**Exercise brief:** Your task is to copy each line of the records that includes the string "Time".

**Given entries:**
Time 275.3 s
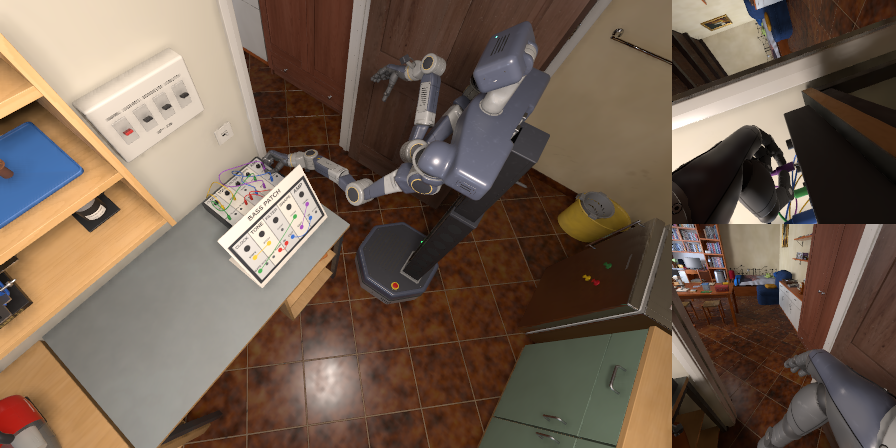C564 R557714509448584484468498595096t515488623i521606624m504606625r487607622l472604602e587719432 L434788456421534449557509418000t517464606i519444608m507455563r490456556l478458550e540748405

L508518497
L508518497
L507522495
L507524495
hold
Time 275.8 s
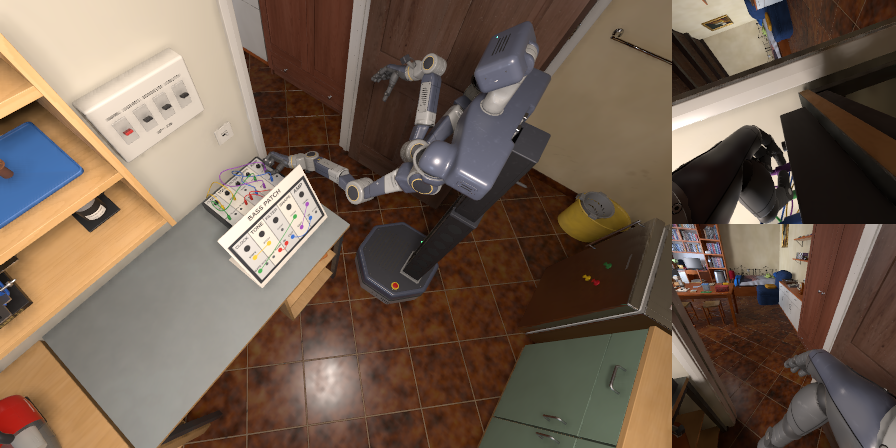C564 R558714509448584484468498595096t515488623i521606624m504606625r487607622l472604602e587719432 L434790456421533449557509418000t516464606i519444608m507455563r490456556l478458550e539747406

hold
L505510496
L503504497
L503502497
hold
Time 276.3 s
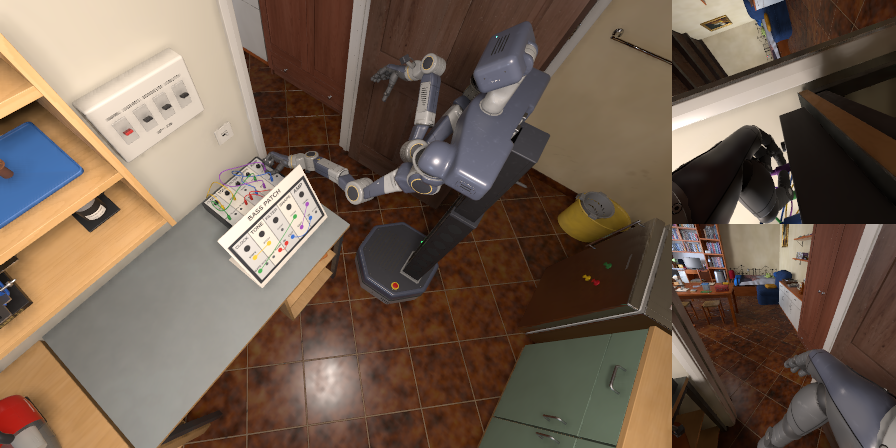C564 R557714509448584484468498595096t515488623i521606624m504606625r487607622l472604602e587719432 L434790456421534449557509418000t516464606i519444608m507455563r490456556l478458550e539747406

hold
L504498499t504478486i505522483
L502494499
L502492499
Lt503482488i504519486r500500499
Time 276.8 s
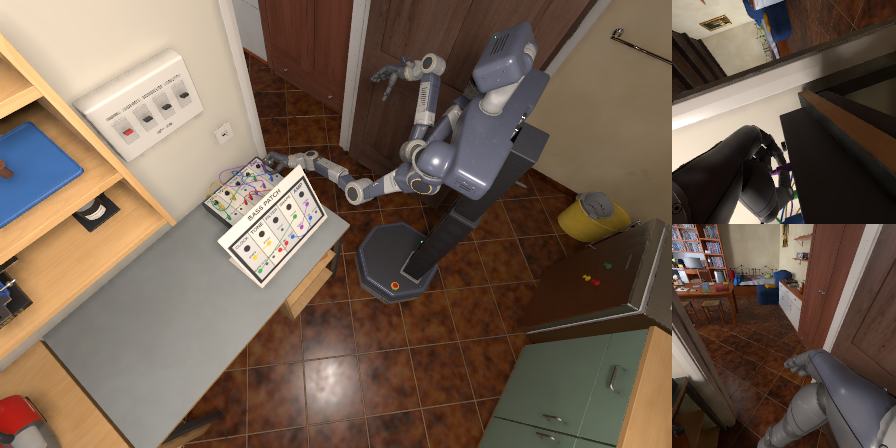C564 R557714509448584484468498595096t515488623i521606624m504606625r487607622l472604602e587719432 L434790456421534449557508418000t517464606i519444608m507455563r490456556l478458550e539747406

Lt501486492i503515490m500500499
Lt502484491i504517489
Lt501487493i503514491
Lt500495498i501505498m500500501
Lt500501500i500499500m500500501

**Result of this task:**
Time 275.3 s
Time 275.8 s
Time 276.3 s
Time 276.8 s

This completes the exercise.